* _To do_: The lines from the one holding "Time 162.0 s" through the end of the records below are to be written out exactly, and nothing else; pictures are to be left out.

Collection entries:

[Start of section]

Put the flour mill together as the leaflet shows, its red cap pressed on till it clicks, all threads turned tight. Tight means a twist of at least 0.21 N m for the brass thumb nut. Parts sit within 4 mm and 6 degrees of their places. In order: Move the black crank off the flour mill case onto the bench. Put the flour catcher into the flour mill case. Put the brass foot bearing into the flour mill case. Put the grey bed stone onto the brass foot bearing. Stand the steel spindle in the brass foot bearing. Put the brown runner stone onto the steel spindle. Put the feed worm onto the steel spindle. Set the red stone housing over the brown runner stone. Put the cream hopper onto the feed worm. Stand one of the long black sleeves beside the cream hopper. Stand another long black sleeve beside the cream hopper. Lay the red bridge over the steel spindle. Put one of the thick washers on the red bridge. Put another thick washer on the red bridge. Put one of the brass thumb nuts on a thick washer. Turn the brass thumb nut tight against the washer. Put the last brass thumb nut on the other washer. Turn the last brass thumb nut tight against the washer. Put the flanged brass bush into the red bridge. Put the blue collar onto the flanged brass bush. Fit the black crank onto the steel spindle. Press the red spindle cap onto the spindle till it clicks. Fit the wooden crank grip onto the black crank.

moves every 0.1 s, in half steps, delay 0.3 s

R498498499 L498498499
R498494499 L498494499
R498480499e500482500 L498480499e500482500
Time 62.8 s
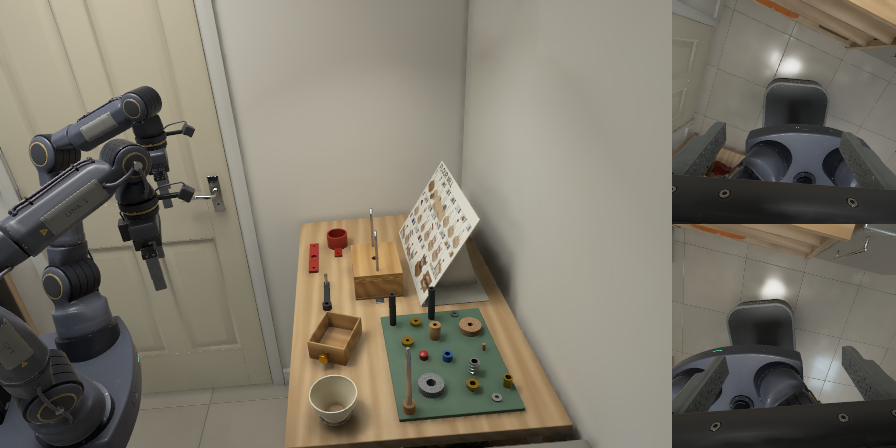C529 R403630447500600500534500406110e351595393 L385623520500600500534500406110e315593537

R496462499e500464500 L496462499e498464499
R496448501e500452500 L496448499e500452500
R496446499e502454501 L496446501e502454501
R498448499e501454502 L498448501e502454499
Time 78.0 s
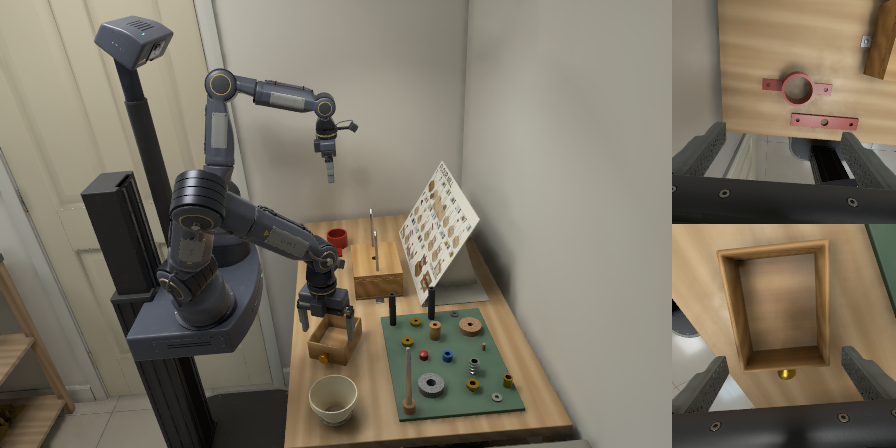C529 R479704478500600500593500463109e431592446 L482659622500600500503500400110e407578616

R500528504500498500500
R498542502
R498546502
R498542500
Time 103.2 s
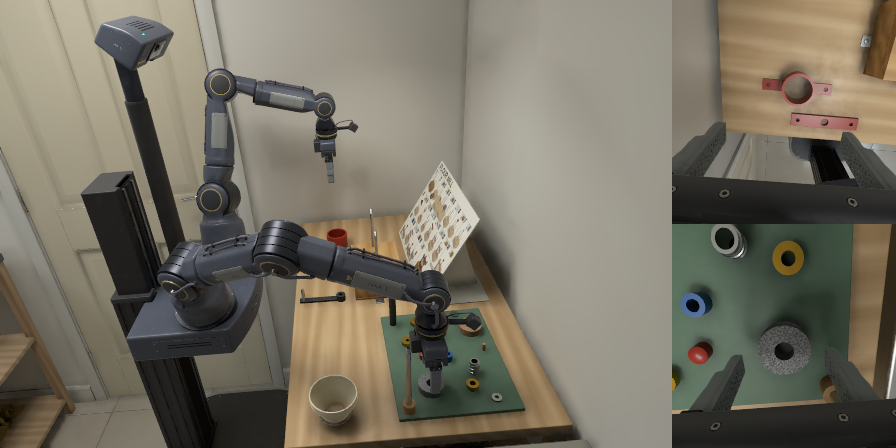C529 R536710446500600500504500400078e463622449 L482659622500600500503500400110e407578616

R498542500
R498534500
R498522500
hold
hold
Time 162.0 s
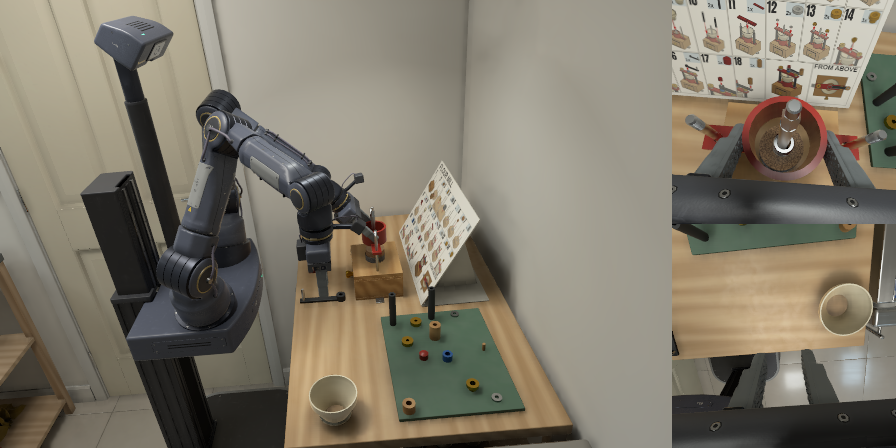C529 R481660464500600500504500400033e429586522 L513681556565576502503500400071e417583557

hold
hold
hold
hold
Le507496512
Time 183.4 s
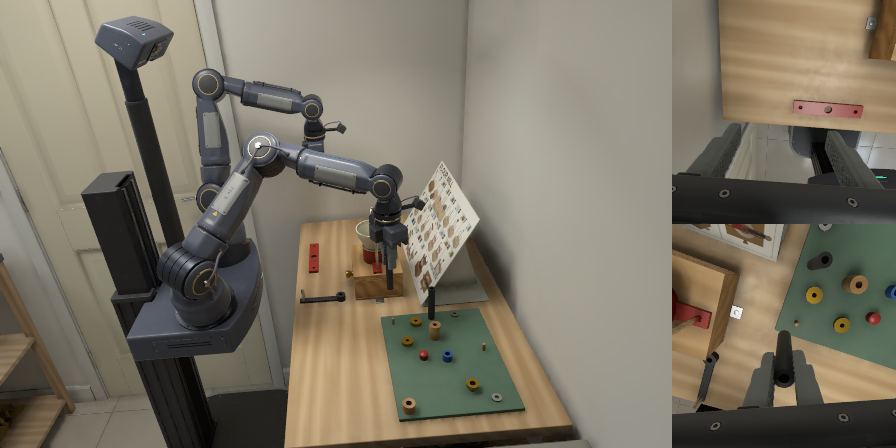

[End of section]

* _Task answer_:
Time 162.0 s
C529 R481660464500600500504500400033e429586522 L513681556565576502503500400071e417583557

hold
hold
hold
hold
Le507496512
Time 183.4 s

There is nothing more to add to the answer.